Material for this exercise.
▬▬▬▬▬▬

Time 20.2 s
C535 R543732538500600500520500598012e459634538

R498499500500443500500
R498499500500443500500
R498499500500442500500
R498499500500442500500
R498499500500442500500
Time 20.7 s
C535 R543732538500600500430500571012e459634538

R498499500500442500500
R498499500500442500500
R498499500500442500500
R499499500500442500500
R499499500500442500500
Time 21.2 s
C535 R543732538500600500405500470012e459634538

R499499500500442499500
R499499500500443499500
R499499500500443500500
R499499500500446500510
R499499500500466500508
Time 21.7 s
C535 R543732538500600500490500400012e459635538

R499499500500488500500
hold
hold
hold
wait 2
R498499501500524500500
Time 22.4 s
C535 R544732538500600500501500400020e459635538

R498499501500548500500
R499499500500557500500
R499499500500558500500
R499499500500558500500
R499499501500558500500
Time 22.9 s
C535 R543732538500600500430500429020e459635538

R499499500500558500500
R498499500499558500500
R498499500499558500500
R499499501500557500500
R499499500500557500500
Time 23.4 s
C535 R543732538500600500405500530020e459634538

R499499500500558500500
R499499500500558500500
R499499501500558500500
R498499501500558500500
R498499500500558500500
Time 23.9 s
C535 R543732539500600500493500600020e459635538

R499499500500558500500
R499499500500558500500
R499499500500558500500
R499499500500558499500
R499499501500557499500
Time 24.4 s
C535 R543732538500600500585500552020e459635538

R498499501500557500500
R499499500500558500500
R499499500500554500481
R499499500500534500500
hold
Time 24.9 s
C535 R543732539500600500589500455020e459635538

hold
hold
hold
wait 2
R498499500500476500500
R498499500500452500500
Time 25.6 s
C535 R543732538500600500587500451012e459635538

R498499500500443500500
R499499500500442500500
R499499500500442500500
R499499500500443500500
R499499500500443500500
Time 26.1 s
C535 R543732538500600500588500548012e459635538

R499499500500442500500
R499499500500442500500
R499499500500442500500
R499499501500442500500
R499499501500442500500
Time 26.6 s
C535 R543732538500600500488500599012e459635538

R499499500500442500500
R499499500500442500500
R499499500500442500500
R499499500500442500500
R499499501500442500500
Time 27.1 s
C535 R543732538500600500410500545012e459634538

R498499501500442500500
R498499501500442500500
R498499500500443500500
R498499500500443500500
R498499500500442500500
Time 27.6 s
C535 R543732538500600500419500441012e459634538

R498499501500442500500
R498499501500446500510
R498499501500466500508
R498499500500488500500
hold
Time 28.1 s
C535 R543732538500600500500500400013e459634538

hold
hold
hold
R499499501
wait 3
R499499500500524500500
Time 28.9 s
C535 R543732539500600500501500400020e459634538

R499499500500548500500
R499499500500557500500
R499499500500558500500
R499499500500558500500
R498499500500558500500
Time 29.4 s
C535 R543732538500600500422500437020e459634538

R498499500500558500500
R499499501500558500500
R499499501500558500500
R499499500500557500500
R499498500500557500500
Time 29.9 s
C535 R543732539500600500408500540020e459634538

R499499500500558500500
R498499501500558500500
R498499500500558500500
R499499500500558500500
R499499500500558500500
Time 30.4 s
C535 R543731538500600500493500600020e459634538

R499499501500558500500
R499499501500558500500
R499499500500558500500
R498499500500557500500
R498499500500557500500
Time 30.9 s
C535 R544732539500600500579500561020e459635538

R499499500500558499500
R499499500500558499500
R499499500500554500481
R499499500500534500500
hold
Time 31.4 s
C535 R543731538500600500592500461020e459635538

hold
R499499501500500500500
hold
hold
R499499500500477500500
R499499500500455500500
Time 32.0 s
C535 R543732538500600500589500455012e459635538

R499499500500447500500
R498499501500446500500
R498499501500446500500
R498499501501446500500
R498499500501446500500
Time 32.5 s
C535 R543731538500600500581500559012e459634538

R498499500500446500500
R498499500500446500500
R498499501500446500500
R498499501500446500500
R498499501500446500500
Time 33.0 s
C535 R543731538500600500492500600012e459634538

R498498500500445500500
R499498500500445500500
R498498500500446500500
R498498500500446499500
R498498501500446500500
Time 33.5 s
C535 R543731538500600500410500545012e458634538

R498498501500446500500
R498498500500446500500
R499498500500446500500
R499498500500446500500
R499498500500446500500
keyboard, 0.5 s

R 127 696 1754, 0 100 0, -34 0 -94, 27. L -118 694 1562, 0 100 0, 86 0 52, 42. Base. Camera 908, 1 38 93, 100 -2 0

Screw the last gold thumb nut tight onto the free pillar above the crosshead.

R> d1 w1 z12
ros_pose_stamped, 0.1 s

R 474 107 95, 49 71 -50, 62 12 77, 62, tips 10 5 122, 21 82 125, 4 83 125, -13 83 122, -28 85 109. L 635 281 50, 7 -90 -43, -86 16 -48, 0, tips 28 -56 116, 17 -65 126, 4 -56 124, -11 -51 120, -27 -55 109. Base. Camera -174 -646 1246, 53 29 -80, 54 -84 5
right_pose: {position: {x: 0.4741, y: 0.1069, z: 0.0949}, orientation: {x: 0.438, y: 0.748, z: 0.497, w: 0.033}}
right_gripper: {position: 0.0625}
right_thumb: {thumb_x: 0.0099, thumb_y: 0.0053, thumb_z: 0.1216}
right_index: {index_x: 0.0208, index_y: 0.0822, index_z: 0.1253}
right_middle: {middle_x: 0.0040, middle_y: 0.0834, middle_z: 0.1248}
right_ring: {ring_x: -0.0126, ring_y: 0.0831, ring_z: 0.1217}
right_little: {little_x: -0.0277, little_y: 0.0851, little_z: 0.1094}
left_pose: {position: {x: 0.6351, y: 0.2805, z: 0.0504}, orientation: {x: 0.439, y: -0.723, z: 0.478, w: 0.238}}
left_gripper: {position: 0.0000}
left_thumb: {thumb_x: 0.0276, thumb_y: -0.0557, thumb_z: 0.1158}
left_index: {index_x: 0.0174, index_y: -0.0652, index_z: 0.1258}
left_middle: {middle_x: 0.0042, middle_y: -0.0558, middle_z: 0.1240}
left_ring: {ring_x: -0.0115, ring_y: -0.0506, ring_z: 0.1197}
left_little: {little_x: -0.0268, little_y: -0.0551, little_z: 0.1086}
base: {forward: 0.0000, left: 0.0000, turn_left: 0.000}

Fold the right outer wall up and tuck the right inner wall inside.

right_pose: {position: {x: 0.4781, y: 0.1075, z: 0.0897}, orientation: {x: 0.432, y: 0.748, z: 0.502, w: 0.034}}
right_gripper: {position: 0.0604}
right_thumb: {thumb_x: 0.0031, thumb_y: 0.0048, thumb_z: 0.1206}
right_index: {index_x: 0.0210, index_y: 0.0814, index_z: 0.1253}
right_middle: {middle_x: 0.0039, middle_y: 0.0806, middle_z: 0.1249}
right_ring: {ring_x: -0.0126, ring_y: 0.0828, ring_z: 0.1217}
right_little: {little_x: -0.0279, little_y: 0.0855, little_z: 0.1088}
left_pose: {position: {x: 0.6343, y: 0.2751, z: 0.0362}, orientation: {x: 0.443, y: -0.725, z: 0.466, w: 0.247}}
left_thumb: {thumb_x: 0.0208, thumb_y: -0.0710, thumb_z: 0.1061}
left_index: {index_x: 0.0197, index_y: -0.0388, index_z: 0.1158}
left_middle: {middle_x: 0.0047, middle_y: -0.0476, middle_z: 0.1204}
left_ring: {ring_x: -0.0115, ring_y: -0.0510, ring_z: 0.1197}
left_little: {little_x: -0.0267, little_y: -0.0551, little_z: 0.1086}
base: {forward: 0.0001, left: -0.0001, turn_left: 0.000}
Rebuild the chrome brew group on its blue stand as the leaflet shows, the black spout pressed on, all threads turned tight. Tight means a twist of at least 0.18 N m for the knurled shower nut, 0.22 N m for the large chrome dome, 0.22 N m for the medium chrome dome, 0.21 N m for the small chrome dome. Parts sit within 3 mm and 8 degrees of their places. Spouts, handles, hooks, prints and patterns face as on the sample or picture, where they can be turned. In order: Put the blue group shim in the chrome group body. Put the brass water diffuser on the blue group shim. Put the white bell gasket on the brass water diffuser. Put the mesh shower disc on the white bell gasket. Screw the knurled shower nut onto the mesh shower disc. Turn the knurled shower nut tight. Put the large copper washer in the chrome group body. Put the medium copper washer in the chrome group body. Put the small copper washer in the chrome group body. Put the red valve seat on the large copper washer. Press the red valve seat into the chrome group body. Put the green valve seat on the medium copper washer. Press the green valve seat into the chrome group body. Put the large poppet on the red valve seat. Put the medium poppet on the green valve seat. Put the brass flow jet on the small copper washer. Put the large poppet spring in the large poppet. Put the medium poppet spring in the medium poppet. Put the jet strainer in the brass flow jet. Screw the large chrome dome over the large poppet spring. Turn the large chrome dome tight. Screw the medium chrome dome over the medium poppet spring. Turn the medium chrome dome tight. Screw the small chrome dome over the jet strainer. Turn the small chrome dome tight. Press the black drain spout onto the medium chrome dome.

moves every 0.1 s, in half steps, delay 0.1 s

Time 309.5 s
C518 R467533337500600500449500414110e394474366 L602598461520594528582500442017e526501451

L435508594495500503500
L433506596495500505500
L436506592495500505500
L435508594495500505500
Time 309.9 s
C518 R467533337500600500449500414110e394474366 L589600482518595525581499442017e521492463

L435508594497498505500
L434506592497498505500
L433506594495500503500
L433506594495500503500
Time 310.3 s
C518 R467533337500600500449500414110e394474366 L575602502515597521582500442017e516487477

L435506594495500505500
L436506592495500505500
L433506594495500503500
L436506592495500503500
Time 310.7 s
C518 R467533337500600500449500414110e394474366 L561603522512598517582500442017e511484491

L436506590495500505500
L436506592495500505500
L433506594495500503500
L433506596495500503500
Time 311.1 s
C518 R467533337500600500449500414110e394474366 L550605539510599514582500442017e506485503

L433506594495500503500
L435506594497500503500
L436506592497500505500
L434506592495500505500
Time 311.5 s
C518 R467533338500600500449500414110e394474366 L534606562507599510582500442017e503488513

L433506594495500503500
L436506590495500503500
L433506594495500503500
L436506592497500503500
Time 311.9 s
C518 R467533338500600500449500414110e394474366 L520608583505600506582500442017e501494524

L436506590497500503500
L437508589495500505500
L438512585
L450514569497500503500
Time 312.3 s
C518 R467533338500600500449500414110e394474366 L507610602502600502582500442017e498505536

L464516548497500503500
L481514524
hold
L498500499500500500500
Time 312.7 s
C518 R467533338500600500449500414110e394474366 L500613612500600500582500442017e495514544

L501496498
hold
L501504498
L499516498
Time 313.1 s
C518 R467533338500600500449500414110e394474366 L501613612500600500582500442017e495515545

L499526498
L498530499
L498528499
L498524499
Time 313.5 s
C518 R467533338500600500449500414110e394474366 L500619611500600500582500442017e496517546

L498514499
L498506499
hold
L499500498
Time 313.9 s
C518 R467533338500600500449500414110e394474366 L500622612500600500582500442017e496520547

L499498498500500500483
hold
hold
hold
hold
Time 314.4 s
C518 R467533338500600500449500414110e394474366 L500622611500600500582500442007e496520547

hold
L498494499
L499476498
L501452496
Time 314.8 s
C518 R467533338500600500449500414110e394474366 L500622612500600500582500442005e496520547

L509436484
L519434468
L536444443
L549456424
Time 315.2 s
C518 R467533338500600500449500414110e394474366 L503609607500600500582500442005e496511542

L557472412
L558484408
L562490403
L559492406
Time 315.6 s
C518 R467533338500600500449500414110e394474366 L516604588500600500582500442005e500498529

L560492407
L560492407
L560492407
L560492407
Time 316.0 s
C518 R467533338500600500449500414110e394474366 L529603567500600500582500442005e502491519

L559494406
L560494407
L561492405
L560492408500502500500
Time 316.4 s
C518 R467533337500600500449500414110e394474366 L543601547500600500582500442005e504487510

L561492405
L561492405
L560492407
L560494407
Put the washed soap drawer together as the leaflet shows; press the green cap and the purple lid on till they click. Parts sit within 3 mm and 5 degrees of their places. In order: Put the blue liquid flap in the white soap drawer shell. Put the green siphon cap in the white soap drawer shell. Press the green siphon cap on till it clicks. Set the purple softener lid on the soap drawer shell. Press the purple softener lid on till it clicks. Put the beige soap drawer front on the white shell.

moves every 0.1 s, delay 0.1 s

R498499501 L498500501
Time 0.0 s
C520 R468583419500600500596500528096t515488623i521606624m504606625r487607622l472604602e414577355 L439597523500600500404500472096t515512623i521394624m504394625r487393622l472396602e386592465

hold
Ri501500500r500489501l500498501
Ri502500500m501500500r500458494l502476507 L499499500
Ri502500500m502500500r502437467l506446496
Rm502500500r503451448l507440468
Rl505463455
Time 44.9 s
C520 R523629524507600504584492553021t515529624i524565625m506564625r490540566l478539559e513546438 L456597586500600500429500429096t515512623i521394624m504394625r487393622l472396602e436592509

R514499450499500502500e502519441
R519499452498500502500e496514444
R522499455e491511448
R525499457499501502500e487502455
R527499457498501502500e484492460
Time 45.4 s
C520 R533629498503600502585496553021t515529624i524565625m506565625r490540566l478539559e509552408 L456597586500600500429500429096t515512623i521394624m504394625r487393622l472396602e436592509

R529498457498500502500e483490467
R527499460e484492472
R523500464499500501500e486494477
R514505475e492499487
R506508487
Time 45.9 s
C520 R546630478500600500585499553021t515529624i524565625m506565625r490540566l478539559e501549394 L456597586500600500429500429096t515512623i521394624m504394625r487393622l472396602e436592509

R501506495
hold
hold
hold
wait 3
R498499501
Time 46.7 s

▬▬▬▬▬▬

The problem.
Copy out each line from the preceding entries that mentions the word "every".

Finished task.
moves every 0.1 s, in half steps, delay 0.1 s
moves every 0.1 s, delay 0.1 s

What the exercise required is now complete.